Kumar attributed that downgrade to the potential slowdown of the PC market as fewer people worked from home, with the Xilinx acquisition throttling its near-term earnings growth and "broader market dynamics" (such as rising inflation and interest rates) capping the gains of pricier growth stocks.

Those concerns are valid, but I think they're overblown. HP's latest results indicated that robust commercial sales of PCs could offset declining sales of consumer PCs, and AMD previously said the Xilinx acquisition would be "immediately accretive" to its margins, cash flow, and earnings per share.

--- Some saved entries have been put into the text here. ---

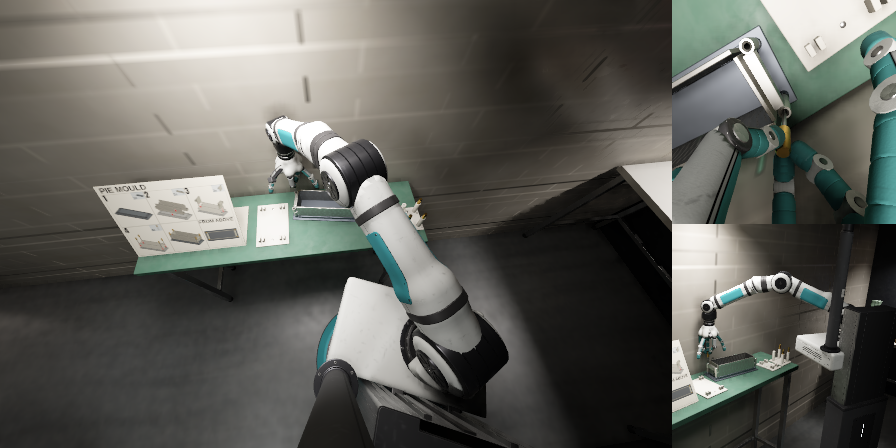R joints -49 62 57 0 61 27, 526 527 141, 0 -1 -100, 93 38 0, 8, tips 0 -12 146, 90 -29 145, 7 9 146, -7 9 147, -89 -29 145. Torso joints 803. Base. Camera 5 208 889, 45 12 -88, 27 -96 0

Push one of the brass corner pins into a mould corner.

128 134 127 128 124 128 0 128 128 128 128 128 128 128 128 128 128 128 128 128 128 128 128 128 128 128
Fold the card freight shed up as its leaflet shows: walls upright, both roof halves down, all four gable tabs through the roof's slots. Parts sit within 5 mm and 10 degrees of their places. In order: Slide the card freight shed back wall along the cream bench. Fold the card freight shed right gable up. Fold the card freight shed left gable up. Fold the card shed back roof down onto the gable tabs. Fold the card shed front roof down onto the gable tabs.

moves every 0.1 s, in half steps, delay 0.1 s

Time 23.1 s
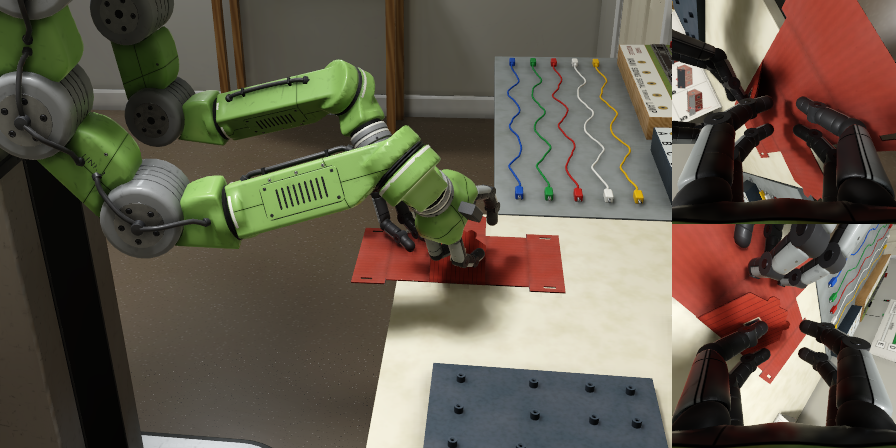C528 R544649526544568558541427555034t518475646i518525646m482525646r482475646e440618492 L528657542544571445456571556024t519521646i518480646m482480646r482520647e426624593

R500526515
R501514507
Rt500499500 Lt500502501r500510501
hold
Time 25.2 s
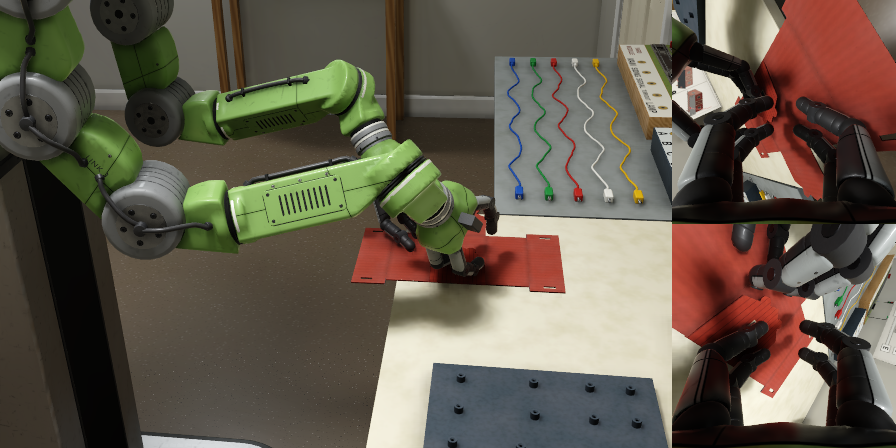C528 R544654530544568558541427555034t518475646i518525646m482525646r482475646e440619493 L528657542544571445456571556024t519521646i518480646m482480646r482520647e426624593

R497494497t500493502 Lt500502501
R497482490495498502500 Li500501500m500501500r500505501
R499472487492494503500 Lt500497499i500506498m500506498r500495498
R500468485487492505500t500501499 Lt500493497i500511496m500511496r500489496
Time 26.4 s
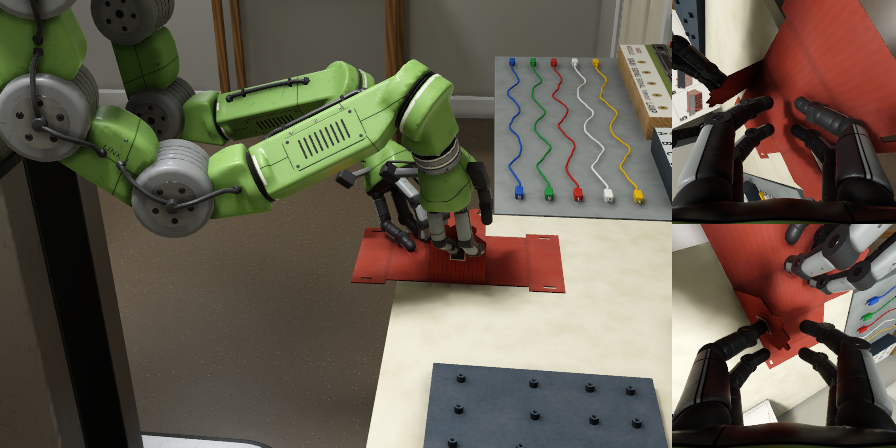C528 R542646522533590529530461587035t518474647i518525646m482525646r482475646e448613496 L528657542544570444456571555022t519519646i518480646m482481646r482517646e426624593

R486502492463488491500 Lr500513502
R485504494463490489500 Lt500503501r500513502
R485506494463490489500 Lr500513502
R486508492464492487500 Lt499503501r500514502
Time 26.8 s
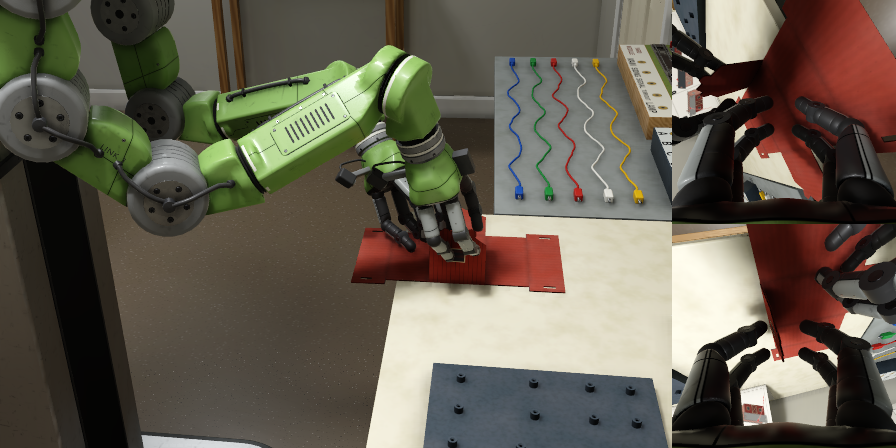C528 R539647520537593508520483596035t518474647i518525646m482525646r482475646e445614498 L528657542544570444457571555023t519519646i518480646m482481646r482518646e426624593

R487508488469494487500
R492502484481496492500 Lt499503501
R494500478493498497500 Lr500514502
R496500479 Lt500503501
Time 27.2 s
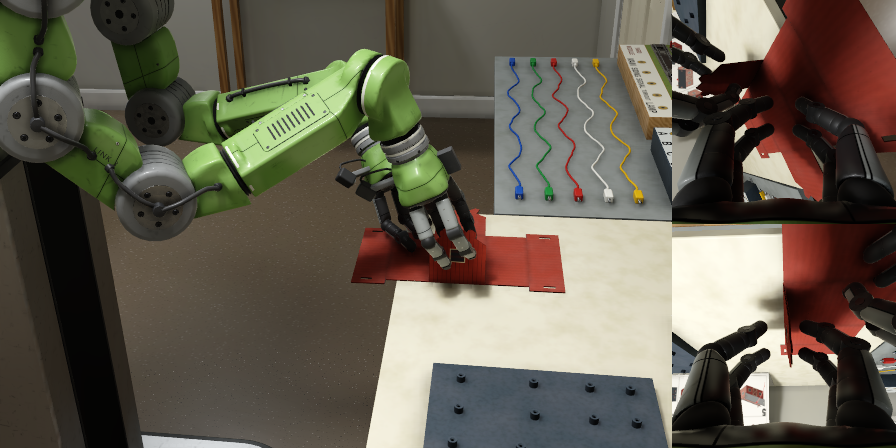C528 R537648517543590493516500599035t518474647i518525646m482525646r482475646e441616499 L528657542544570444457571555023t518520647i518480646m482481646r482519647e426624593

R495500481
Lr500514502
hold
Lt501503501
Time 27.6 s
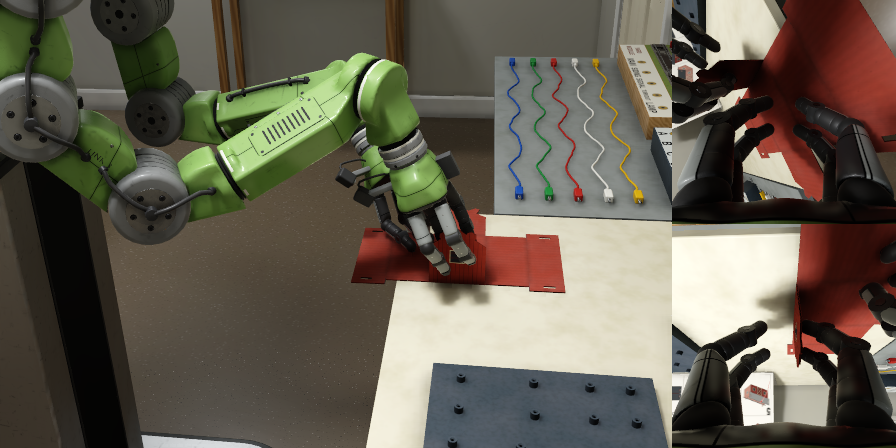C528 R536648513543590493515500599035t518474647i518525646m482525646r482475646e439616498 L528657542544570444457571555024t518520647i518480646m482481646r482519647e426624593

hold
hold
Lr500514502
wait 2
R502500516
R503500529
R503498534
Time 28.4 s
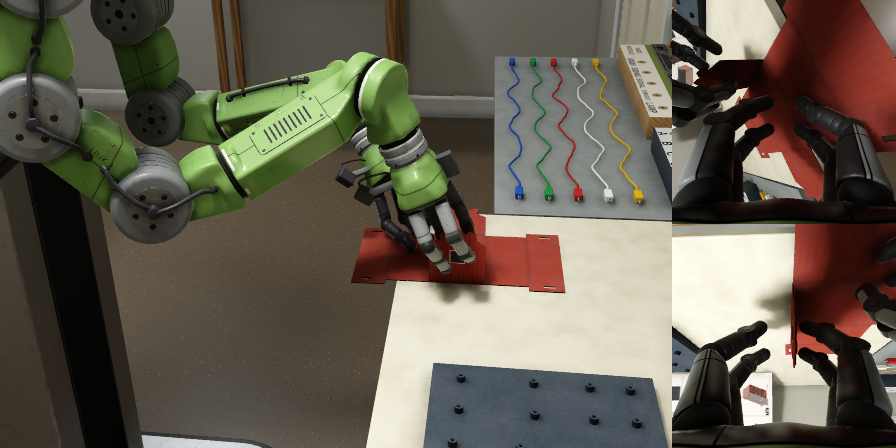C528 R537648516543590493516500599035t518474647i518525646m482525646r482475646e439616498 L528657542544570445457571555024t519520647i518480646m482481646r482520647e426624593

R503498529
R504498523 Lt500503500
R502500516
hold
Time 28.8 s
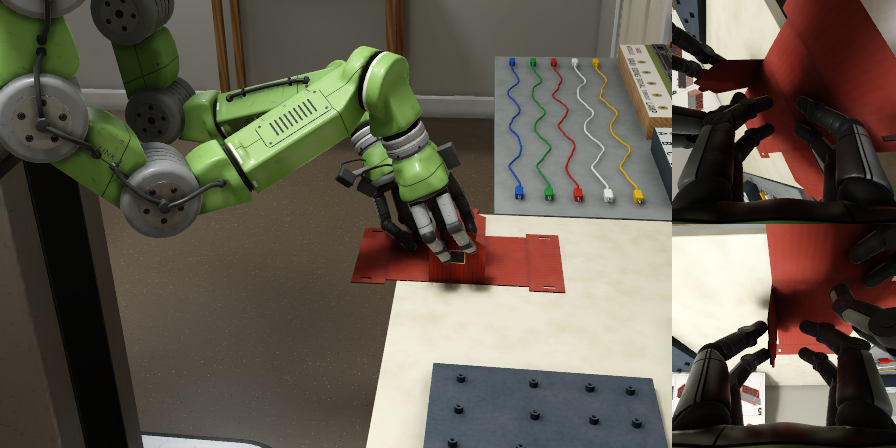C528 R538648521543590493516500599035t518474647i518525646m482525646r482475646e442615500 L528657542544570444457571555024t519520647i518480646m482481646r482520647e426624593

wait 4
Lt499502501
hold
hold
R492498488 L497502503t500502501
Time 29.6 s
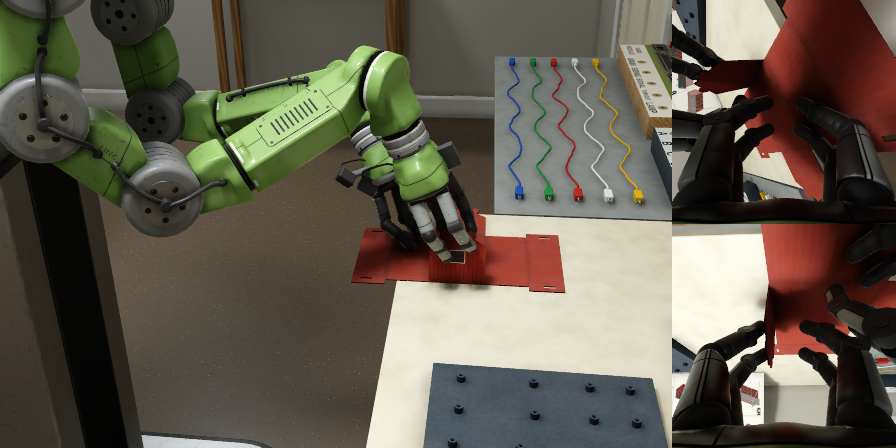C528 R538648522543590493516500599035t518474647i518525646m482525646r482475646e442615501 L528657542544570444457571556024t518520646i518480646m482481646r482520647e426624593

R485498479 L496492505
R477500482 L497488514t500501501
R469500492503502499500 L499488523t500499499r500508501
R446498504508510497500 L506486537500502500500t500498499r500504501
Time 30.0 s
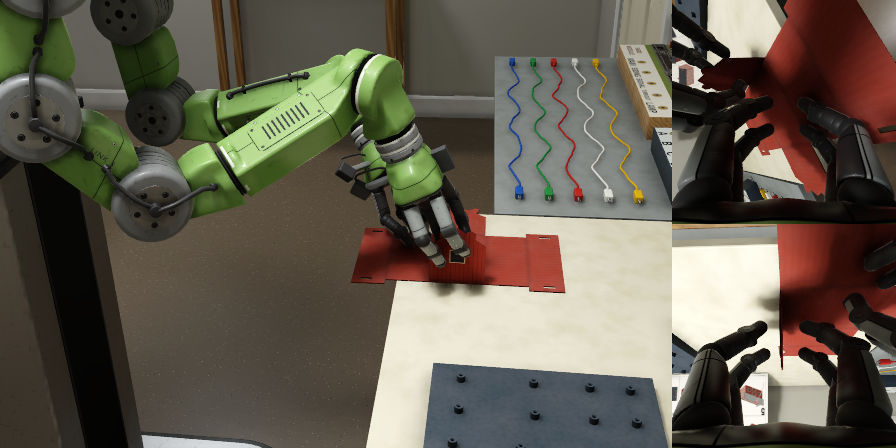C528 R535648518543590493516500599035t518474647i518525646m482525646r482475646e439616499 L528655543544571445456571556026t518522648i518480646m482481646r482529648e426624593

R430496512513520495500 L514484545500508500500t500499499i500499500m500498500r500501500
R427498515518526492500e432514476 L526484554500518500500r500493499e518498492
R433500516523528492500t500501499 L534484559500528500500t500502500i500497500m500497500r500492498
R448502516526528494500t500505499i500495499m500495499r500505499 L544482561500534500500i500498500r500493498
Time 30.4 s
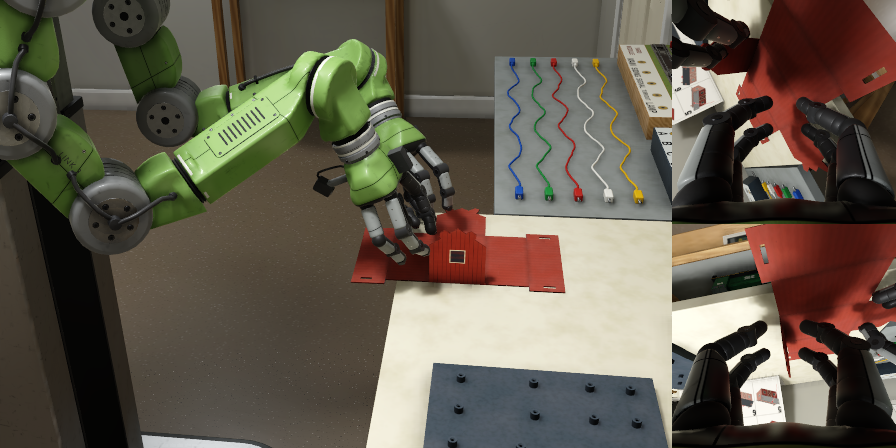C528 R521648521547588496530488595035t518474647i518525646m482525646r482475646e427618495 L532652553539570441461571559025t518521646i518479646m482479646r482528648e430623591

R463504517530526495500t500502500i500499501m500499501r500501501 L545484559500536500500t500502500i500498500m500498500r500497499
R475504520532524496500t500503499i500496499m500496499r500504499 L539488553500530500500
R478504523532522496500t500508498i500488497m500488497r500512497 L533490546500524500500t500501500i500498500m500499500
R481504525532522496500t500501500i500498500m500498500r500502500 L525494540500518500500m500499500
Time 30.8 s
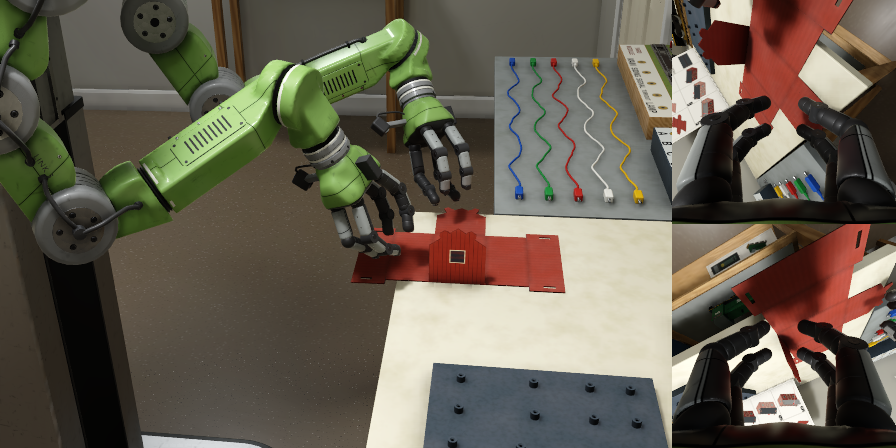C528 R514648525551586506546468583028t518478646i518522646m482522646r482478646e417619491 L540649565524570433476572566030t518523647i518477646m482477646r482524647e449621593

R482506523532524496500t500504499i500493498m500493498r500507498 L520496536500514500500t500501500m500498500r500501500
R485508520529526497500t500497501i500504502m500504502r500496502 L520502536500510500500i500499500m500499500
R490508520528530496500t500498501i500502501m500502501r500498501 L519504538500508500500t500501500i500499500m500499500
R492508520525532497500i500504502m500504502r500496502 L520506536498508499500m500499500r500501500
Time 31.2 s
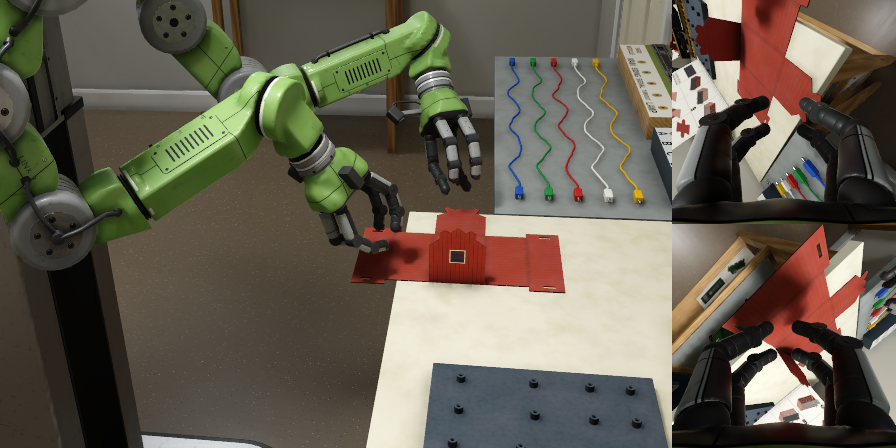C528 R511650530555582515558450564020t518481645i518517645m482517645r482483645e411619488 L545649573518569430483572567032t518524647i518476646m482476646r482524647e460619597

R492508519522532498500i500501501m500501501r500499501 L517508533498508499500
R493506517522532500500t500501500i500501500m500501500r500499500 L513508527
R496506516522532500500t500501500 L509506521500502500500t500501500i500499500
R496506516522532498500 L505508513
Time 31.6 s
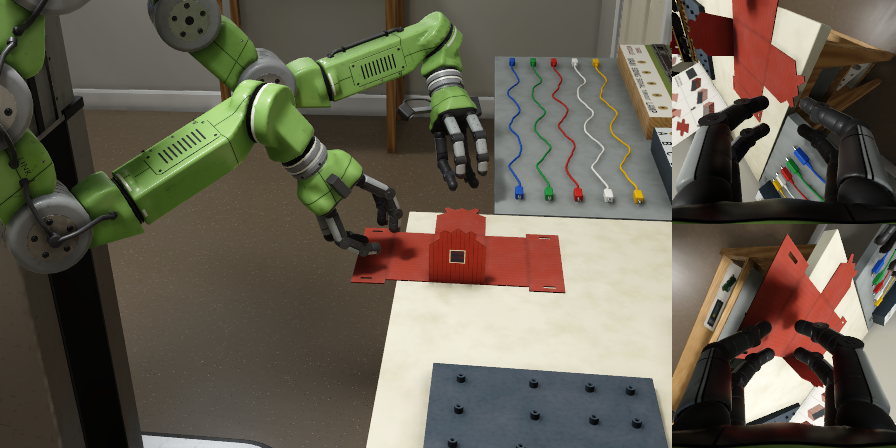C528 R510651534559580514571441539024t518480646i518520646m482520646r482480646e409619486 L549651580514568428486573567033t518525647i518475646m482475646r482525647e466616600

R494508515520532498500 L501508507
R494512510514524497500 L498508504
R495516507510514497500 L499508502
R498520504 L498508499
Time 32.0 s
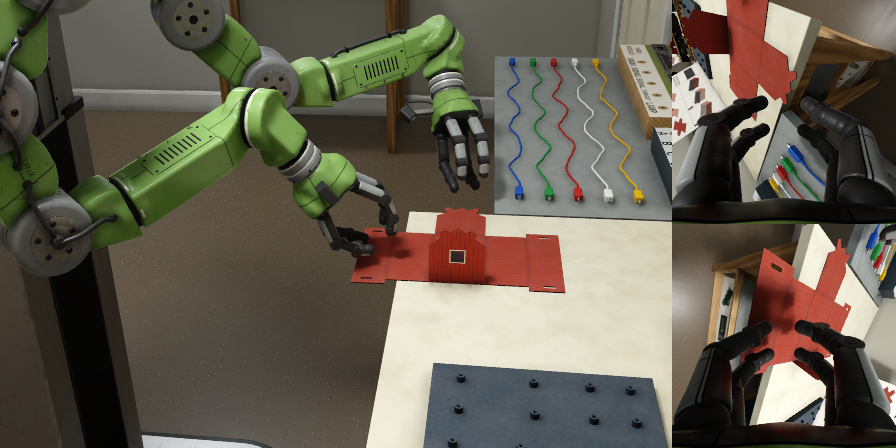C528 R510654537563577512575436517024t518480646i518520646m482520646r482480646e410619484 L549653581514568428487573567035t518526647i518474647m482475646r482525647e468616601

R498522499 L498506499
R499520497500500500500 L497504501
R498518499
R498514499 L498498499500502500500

As for rising inflation and higher interest rates, I believe AMD will remain better-insulated from those macro headwinds than other high-growth tech companies because it's still firmly profitable on a generally accepted accounting principles (GAAP) basis. In addition, AMD's stock isn't particularly expensive at 42 times forward earnings -- especially when analysts expect its earnings to more than double in 2021 and grow another 27% in 2022.

Does the good news outweigh the bad news?

I believe the long-awaited approval of the Xilinx deal matters a lot more to investors than Piper's downgrade of the stock. If AMD finally seals the Xilinx deal, it will easily outweigh Piper's near-term concerns about a temporary slowdown in PC sales, acquisition-related costs, and macro-related headwinds.